Hisyam bin Hassan menceritakan, “Hazil putra Hafshah binti Sirin bekerja
mengumpulkan kayu bakar di musim panas. Kayu itu kemudian dikulitinya lalu dia
ambil ampasnya dan dia membelahnya. Hafshah berkata, ‘Aku sering merasa
kedinginan ketika melakukan qiyamullail di musim dingin. Jika datang musim
dingin, putraku Hazil datang membawa perapian dan diletakkannya di belakangku.
Dia meletakkan api itu di belakangku agar aku bisa memanaskan badan. Dia tetap
berada di dekatku sampai penghujung malam.’
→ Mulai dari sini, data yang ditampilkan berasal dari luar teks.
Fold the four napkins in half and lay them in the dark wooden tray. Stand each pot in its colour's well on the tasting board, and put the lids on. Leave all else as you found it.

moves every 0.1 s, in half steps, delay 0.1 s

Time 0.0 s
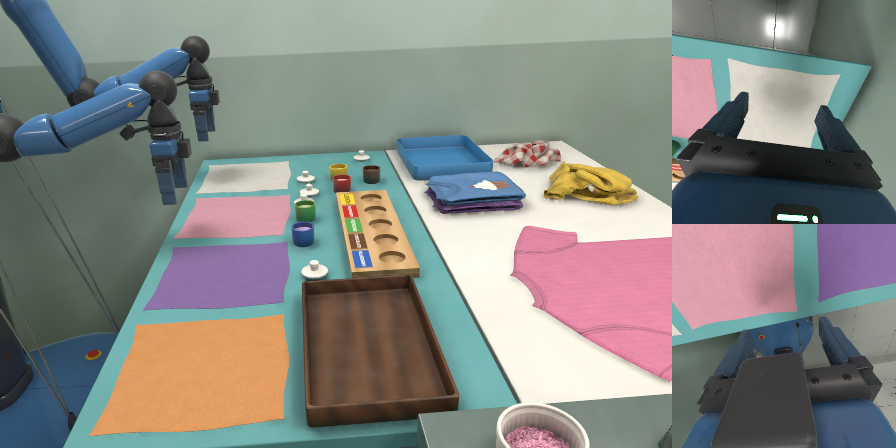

Hafshah melanjutkan, ‘Ketika putraku wafat, Allah mengaruniakan kesabaran kepadaku untuk berpisah dengannya, tetapi aku tetap merasakan kepedihan dan kehilangan berpisah dengannya, sesuatu yang sulit untuk terobati.’
Suatu malam, ketika aku sedang shalat di tempat ibadahku dan aku membaca surah an-Nahl, aku sampai pada ayat berikut.
‘...sesungguhnya apa yang ada di sisi Allah lebih baik bagimu jika kamu mengetahui. Apa yang ada di sisimu akan lenyap, dan apa yang ada di sisi Allah adalah kekal. Dan Kami pasti akan memberi balasan kepada orang yang sabar dengan pahala yang lebih baik dari apa yang telah mereka kerjakan.’ (an-Nahl: 95—96)
Aku terus ulang-ulang ayat tersebut, dan akhirnya Allah menghilangkan perasaan sedih yang menghimpit batinku.”
Hafshah binti Sirin sering menyalakan pelita di malam hari untuk melaksanakan qiyamullail di mushalla pribadinya. Kerap kali terjadi lampu pelitanya padam, tetapi rumahnya tetap bercahaya sampai pagi. Apabila dia sudah masuk ke ruang tempat shalatnya, dia tidak akan keluar kecuali karena suatu kebutuhan yang sangat mendesak.